There were twelve steamboats in our fleet, and most of them towed sailing craft or
barges crammed with men. The militia were half-crazed with drink before we even set
out, and their shouting and singing and accidental discharge of firearms were hardly
the thing to boost my confidence.

Yet we were within a couple thousand yards of Fort Panik before star shells went up
and the first cannon flashed in the fort’s embrasures.

I had timed things pretty well. A golden dawn was just creeping down Blue Mountain
to the west, but the Bay was still in darkness, and from the ramparts our boats were
just shadows on the deep black water. As cannon shot came skipping over the waves,
I rang to the engine room for more speed.

I think the Condor had it in mind that I would keep
New World
offshore and engage the fort in a gun duel. This was the best recipe for suicide
that I could think of, and so I ran in as quickly as possible. I threw out a kedge
anchor so that I could pull the boat off the mud flats if I needed to, then ran her
in till she just touched ground, after which I lowered the gangways and watched the
drunken militia charge forward, sloshing through water and muck and wrack and flotsam
to dry land. I thought I saw the Nihilist’s stovepipe hat in the throng.

I looked up at the fort, which was still booming away, and decided that I would be
safer on land than sitting atop a boiler filled with steam and subjected to plunging
shot from above. So I ordered the cannons fired, then drew my sword, waved my hat,
and led my crew in a charge.

Nor was I alone. The rest of our fleet had come to shore and unleashed their passengers.
I saw the plug hat of the Bowery B’hoy amid the throng, and his lead-weighted cane
waving in the air; there were the long ringlets and the broad plumed hat of the Cavalier
next to the scarlet kerchief of my traitorous bitch of an ex-wife. The Masked Hidalgo
swooped along in his cloak, his rapier flashing; and one mob advanced in complete
silence, the mesmerized followers of Captain Hypnos. Shanghai Susie ran nimbly along
with a party of Chinese, their pigtails flying. And Doctor Tolliver walked ashore
absolutely alone, because no one wanted to be anywhere near his box of explosives.

My heart gave a great lift at the scene, at all the great champions united against
a single enemy, and I gave a halloo and ran like a madman for the fort.

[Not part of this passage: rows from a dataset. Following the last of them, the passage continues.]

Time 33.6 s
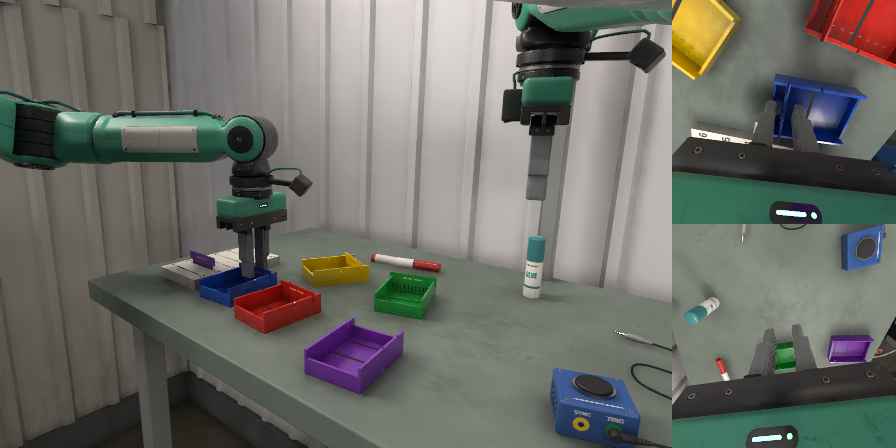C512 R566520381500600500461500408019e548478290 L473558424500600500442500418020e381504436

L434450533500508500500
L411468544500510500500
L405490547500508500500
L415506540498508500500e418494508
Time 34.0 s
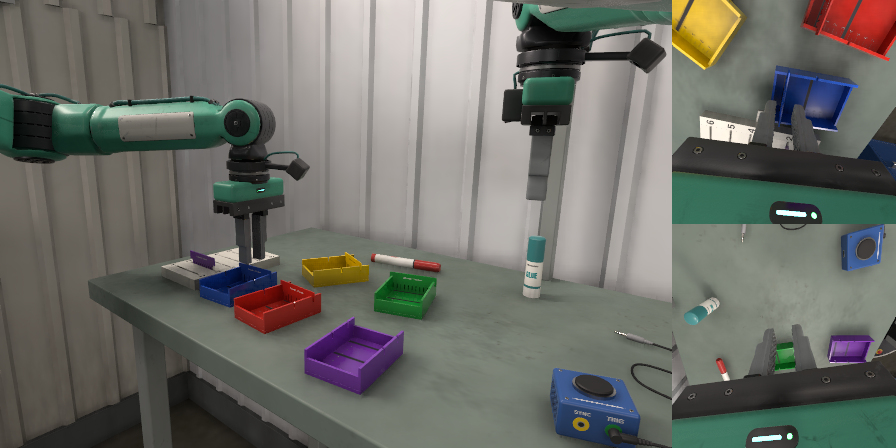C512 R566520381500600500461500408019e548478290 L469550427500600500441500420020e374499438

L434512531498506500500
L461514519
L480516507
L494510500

As I sloshed through the muck, I happened to look to my left, and to my great surprise
I saw the Condor being hurled into the sky like a rocket. He’d had a catapult constructed
on his boat to fling him aloft so that he could spread his wings and sail down into
the fort.

A great mob had surrounded the fort by this point, firing like mad into the embrasures
and trying to scale the masonry walls. The scent of gunpowder filled the air. The
Condor disappeared into the fort, and I suppose there was the usual thwacking and
thumping that followed one of his descents. Doctor Tolliver began hurling glass bombs
into the fort, not particularly caring if he injured the Condor as long as he killed
Grenzers; and then the Nihilist stuck his pipe-weapon into one of the embrasures and
let loose with a great jet of fire; and there was screaming and shrieking and the
sound of cartridges detonating, and that was the end of the Battle of Fort Panik.

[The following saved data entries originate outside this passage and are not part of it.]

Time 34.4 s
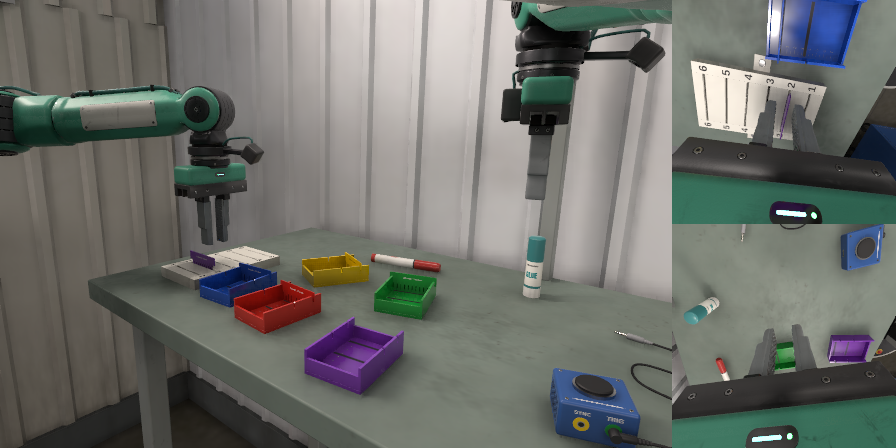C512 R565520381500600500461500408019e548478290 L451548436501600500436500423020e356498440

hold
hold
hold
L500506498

Truth to tell, without the
Schrecken
, the Grenzers were doomed. There weren’t many of them; they were scattered in small
detachments trying to hold too much ground; and they were infantry, not trained artillerists—none
of their shot had come close to our little flotilla. And they had damned few cannon
to fire—the rusting old Spanish guns at the Presidio hadn’t kept Commodore Stockton
out in ’46, and they weren’t keeping us out this time. Fort Panik had only a few ill-assorted
pieces scavenged from ships that happened to be in the Bay when Mitternacht turned
up, and very little powder and shot.

As soon as dawn gave us a clear view of the proceedings, we organized and marched
inland. South of the city, we overran the landing field that Mitternacht had built
for his airship, and the factory that he had created to build new fluorine bombs.
We freed the slave workers there, then crested the city’s hills and marched in a great
surging mob down to Fort Angst, which we stormed in about three minutes. I found myself
fighting alongside the Condor, slashing with my sword as he pounded Grenzers with
his fists, and I had a chance to observe the flush of battle on his cheeks, and blue
glow of combat in his eyes.
He
lives
for this!
thinks I, and then some giant Croat lunged at me with a sword-bayonet as long as
my leg, and I had to look to my own safety.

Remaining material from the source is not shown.